Figure 1. LRRK2 mutations and domains.

Many variants in LRRK2 have been reported; some are clearly pathogenic, some are clearly not pathogenic and many are unclear. The tests for pathogenicity are either segregation (blue box) within families or association with disease across populations (yellow box) and mutations that pass either of these tests are placed in an approximate relationship to the linear sequence of the protein. Some mutations, such as R1441H, are probably causal but segregation data is less clear and these are listed in the grey box. Finally, a large number of polymorphic variants have been reported that are not likely to be pathogenic (white box). For the sake of clarity, not all reported mutations are listed. Here, we show only non-synonymous amino-acid-changing variants that were found only in controls (Paisán-Ruíz et al., 2008) and thus are very unlikely to be related to disease.

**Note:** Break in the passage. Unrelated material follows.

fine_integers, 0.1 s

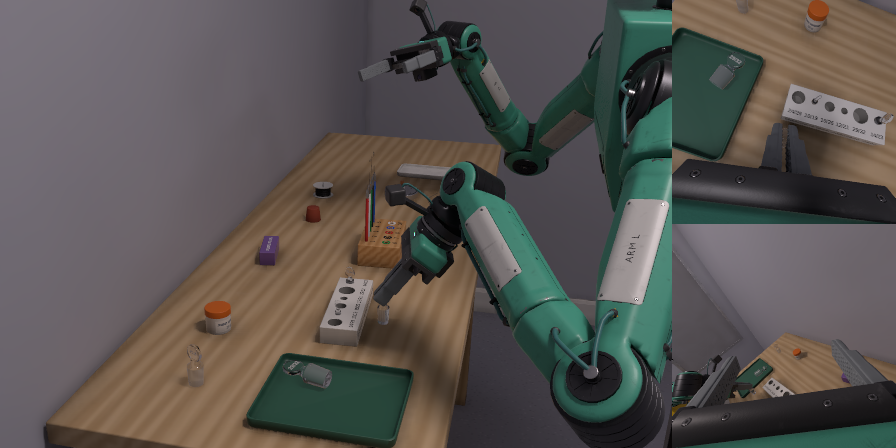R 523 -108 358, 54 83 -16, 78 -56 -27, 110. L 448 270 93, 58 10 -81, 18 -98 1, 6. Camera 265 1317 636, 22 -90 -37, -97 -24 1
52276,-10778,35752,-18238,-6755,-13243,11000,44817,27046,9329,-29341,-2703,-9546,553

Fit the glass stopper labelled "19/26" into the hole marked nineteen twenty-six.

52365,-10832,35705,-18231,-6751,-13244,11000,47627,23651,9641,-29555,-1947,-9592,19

The ideogram in the lower part of the Figure shows LRRK2 in a linear arrangement with each of the proposed domains labelled, from N- to C-termini; ANK, ankyrin-like repeats; LRR, leucine-rich repeats; ROC, Ras of complex proteins, GTPase domain; COR, C-terminal of ROC domain; kinase; WD40, a β-propeller-like domain made up of WD40 repeats. It should be noted that the clearly pathogenic variants cluster around the central enzymatic region, whereas clearly polymorphic changes are distributed throughout the molecule.